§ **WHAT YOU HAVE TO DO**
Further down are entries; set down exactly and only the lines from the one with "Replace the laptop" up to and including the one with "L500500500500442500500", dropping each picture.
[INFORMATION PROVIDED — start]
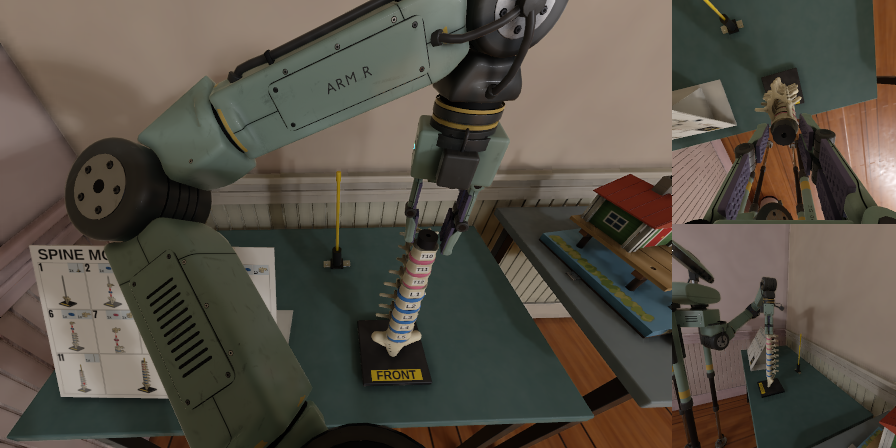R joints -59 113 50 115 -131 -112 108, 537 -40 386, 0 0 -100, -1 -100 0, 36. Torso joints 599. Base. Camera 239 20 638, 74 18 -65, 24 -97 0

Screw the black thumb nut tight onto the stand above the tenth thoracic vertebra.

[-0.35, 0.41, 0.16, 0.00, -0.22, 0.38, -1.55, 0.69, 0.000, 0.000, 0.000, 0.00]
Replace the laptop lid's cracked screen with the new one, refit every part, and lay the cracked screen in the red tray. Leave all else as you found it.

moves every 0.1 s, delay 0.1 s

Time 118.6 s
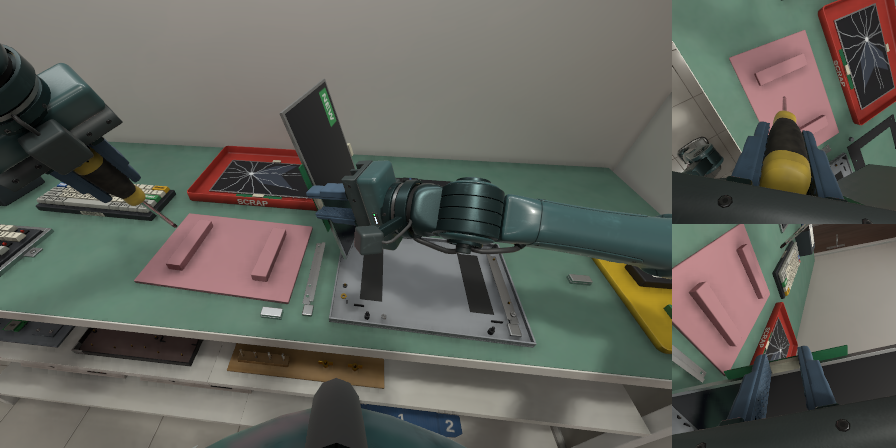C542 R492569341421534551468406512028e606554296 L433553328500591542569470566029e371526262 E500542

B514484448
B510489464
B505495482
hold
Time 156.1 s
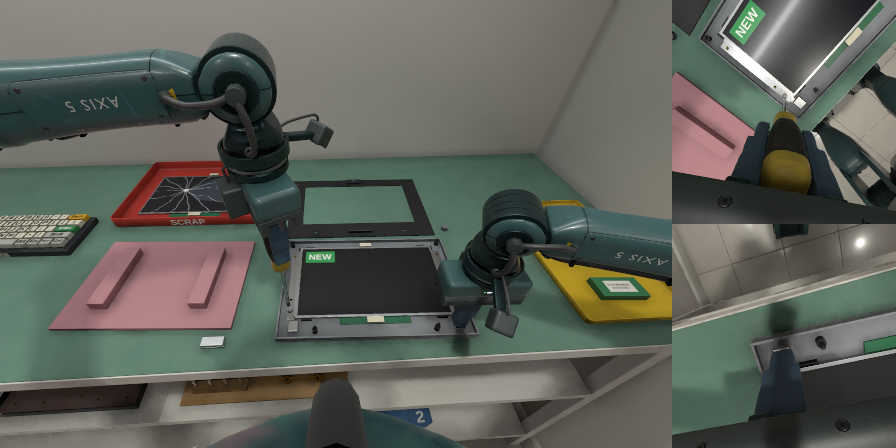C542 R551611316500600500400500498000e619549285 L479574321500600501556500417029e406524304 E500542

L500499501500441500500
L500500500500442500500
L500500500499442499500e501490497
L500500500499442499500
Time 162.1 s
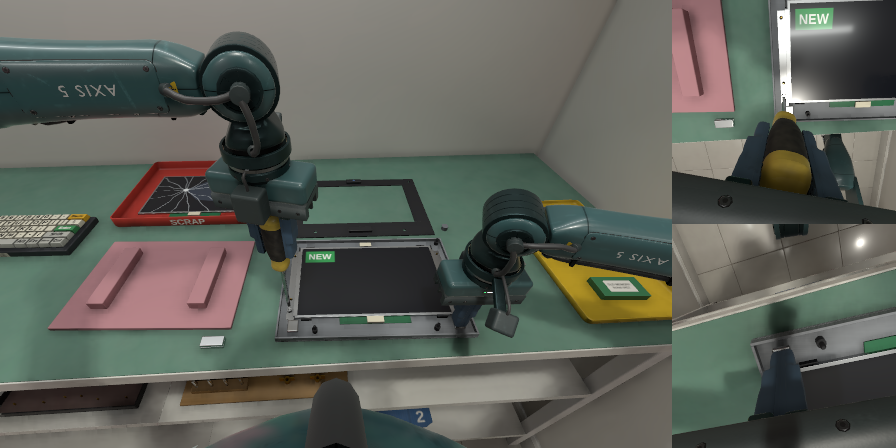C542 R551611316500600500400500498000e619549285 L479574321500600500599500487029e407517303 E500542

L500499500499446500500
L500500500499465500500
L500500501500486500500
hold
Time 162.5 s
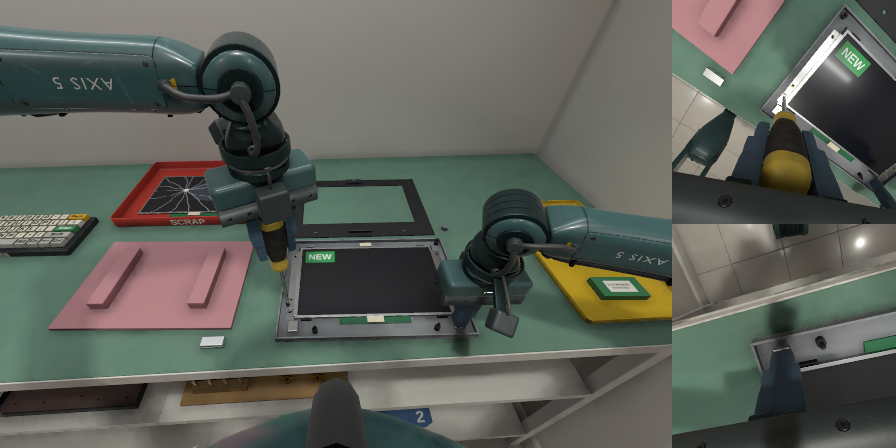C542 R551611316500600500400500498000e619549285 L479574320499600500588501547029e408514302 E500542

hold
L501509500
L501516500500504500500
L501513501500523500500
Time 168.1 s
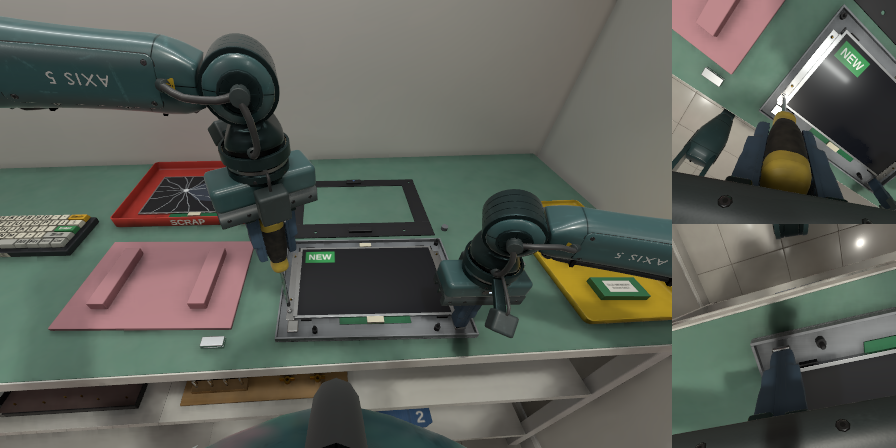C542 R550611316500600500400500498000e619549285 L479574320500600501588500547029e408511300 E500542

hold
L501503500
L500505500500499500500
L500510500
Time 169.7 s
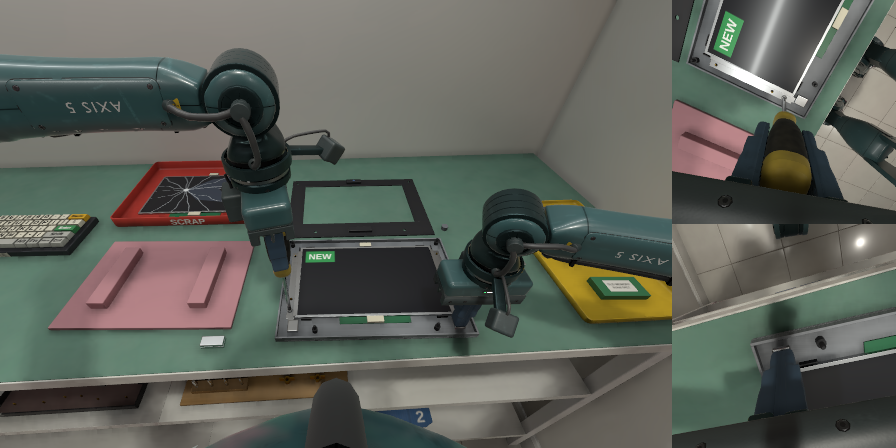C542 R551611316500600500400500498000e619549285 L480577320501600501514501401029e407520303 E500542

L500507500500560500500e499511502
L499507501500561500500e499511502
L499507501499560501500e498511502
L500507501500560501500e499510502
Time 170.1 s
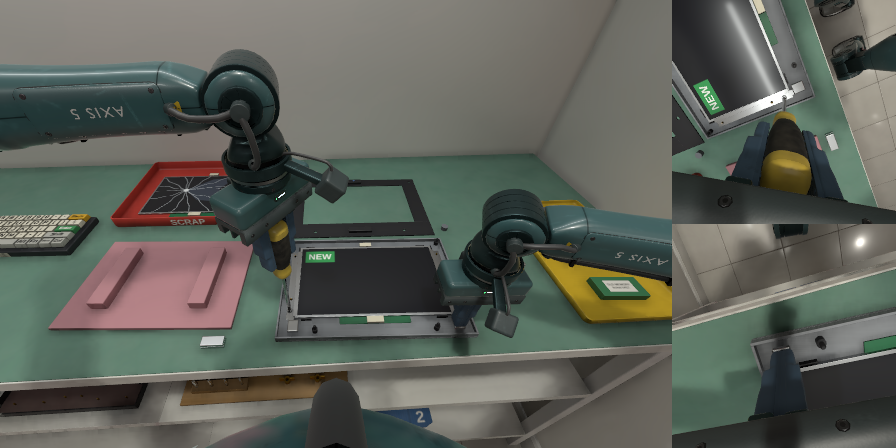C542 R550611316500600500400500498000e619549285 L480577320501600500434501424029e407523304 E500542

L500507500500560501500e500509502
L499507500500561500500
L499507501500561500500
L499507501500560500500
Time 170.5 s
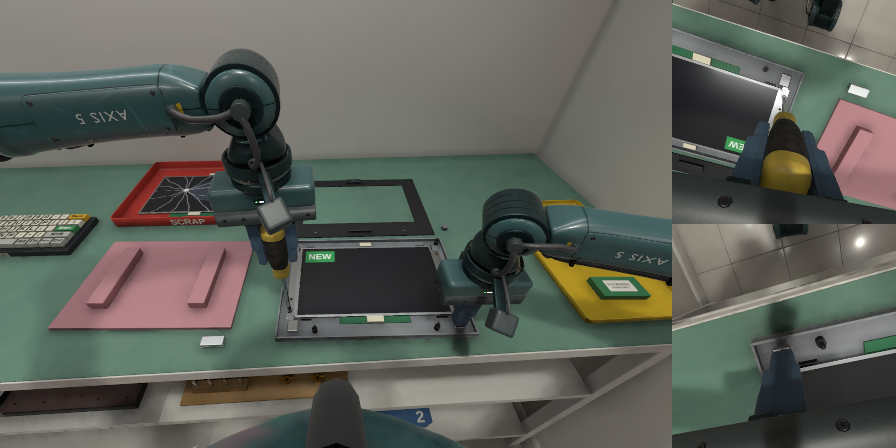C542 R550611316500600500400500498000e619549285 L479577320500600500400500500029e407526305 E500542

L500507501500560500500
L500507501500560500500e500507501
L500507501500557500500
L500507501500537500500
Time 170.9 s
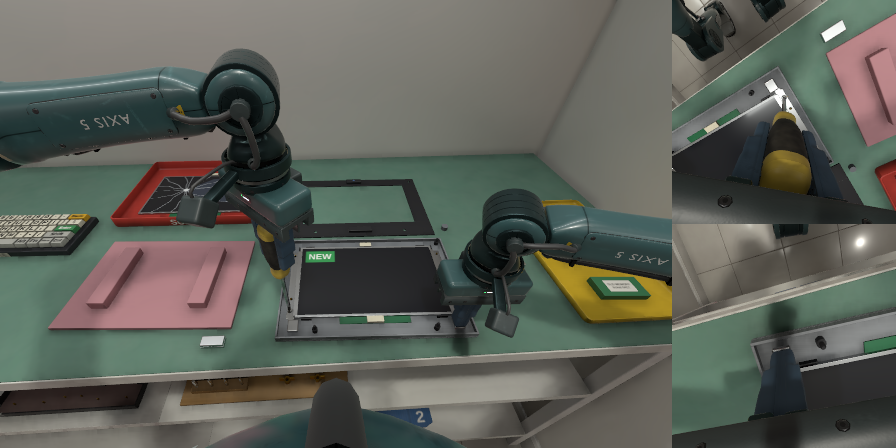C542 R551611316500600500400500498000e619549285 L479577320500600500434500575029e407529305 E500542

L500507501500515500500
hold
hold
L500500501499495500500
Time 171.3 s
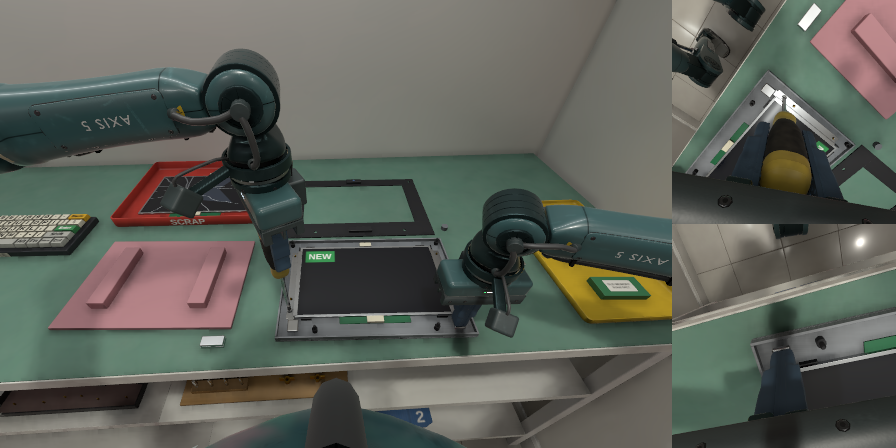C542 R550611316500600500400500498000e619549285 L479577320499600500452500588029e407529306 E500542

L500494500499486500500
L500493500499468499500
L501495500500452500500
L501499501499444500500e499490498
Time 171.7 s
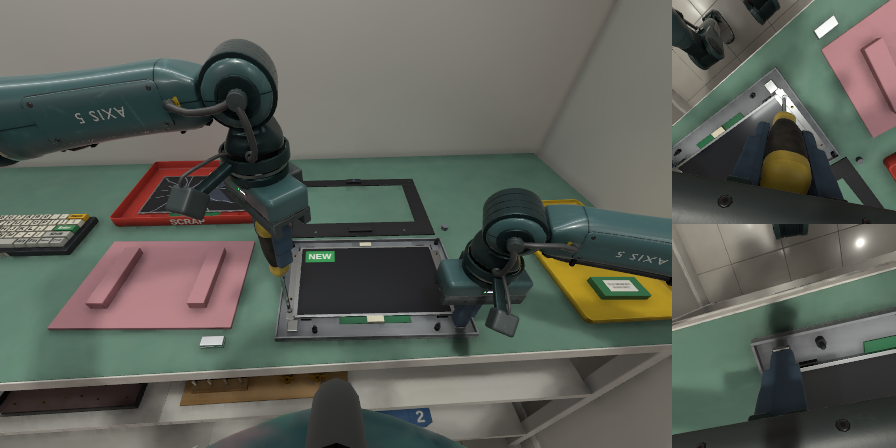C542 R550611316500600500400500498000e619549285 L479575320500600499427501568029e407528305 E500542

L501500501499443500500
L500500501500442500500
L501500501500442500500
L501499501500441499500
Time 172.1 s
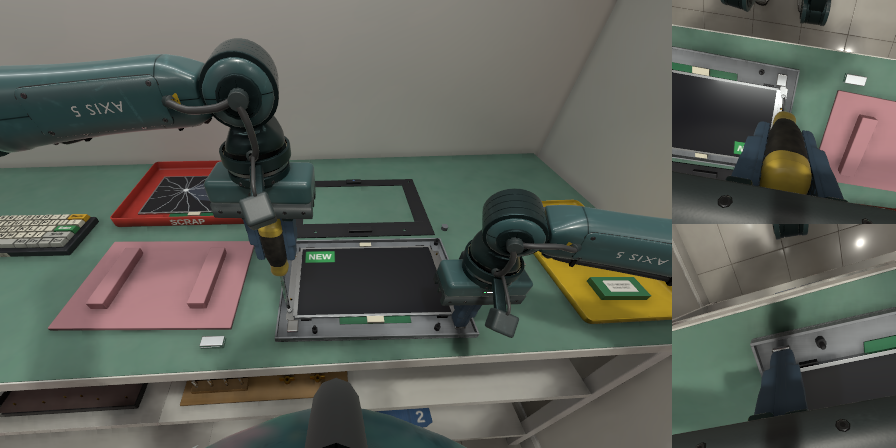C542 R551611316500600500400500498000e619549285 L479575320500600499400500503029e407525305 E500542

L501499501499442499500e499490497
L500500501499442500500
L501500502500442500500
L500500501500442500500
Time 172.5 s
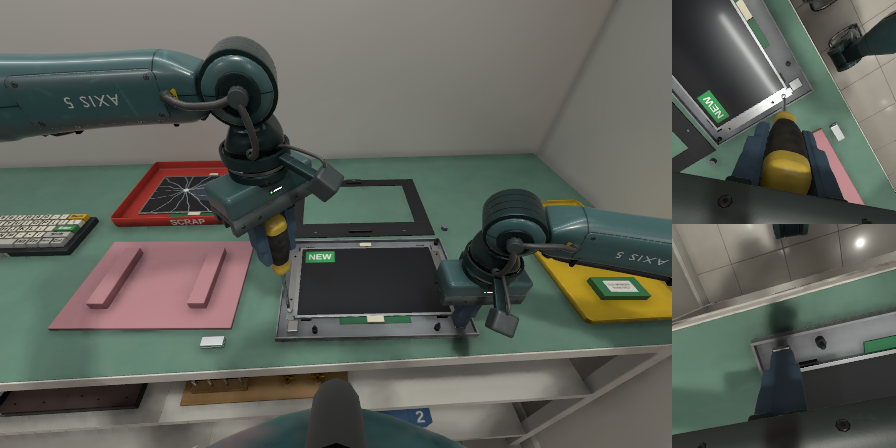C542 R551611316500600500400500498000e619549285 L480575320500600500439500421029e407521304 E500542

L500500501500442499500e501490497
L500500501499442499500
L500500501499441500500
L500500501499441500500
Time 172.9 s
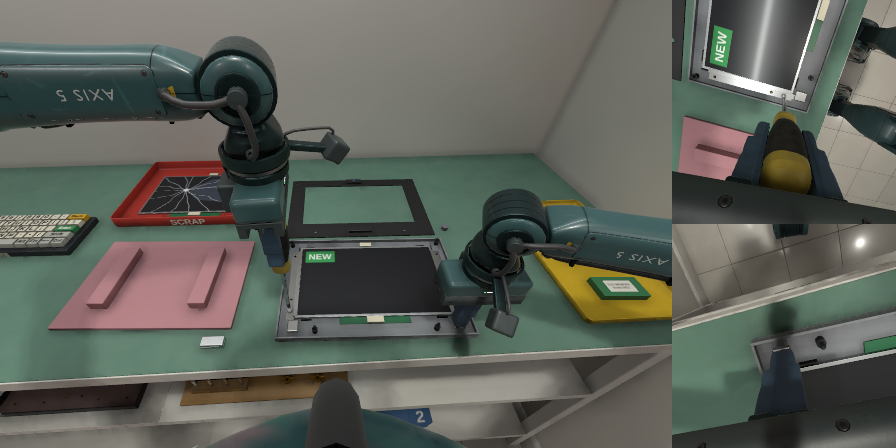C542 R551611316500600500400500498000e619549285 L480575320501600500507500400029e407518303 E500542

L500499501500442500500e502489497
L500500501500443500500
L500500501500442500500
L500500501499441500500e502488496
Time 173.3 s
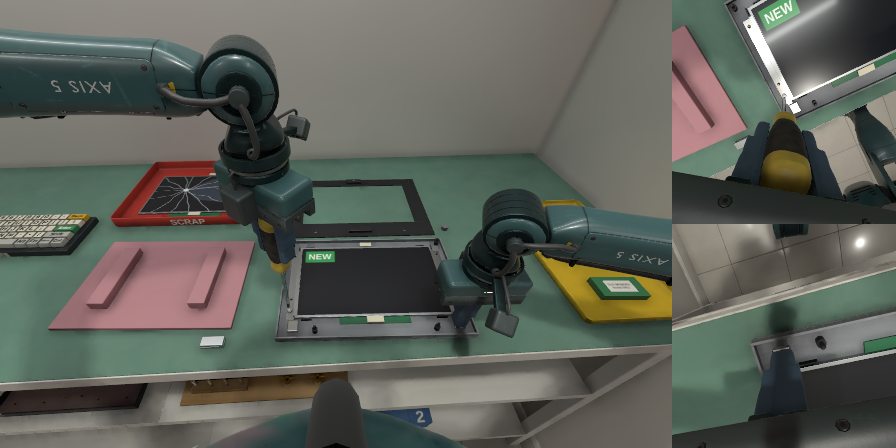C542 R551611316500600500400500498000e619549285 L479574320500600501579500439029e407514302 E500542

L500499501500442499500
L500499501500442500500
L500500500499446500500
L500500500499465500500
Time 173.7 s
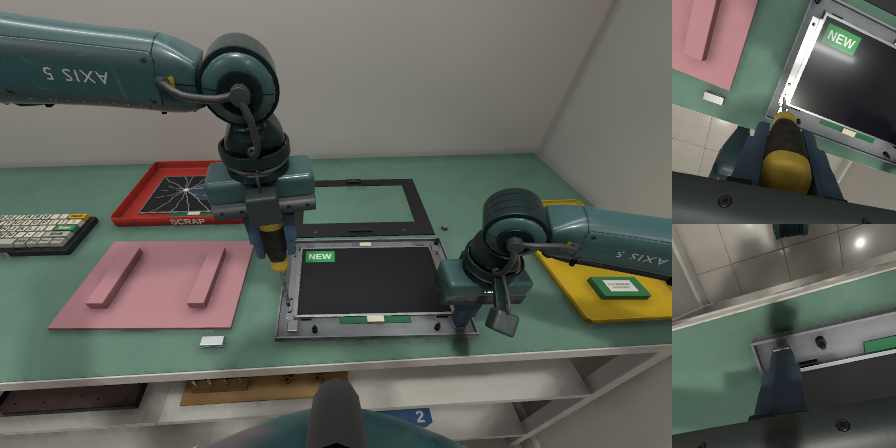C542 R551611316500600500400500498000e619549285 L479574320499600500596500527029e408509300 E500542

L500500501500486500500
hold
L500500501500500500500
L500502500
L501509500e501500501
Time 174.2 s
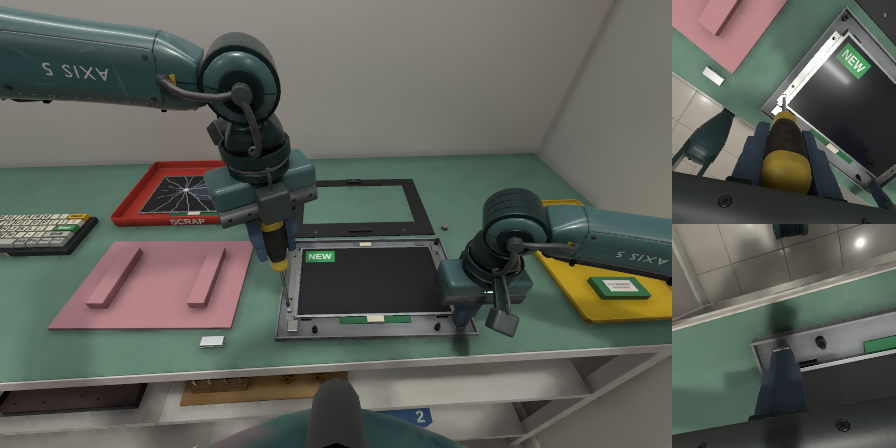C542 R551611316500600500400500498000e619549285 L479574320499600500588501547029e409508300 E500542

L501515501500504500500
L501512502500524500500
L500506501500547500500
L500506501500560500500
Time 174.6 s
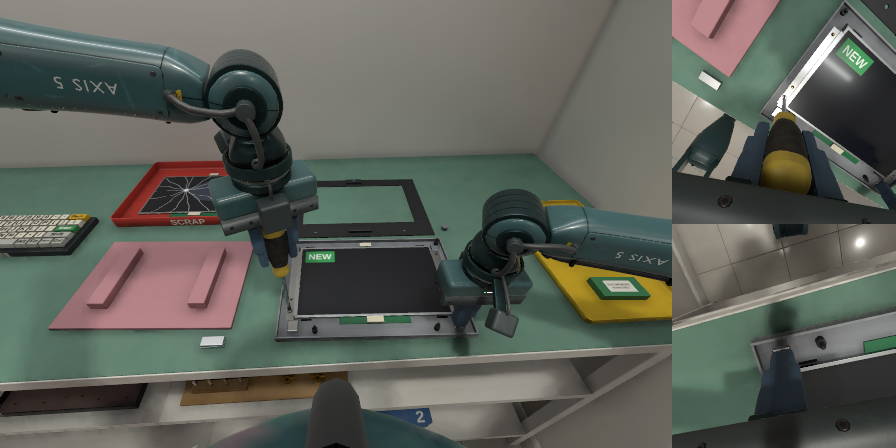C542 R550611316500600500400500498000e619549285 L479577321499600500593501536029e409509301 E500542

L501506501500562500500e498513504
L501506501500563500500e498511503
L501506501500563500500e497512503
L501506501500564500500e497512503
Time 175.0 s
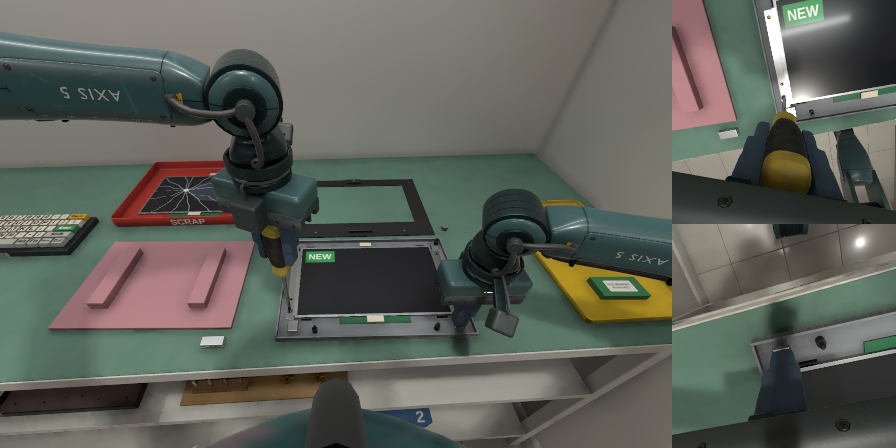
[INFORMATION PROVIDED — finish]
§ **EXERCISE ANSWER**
Replace the laptop lid's cracked screen with the new one, refit every part, and lay the cracked screen in the red tray. Leave all else as you found it.

moves every 0.1 s, delay 0.1 s

Time 118.6 s
C542 R492569341421534551468406512028e606554296 L433553328500591542569470566029e371526262 E500542

B514484448
B510489464
B505495482
hold
Time 156.1 s
C542 R551611316500600500400500498000e619549285 L479574321500600501556500417029e406524304 E500542

L500499501500441500500
L500500500500442500500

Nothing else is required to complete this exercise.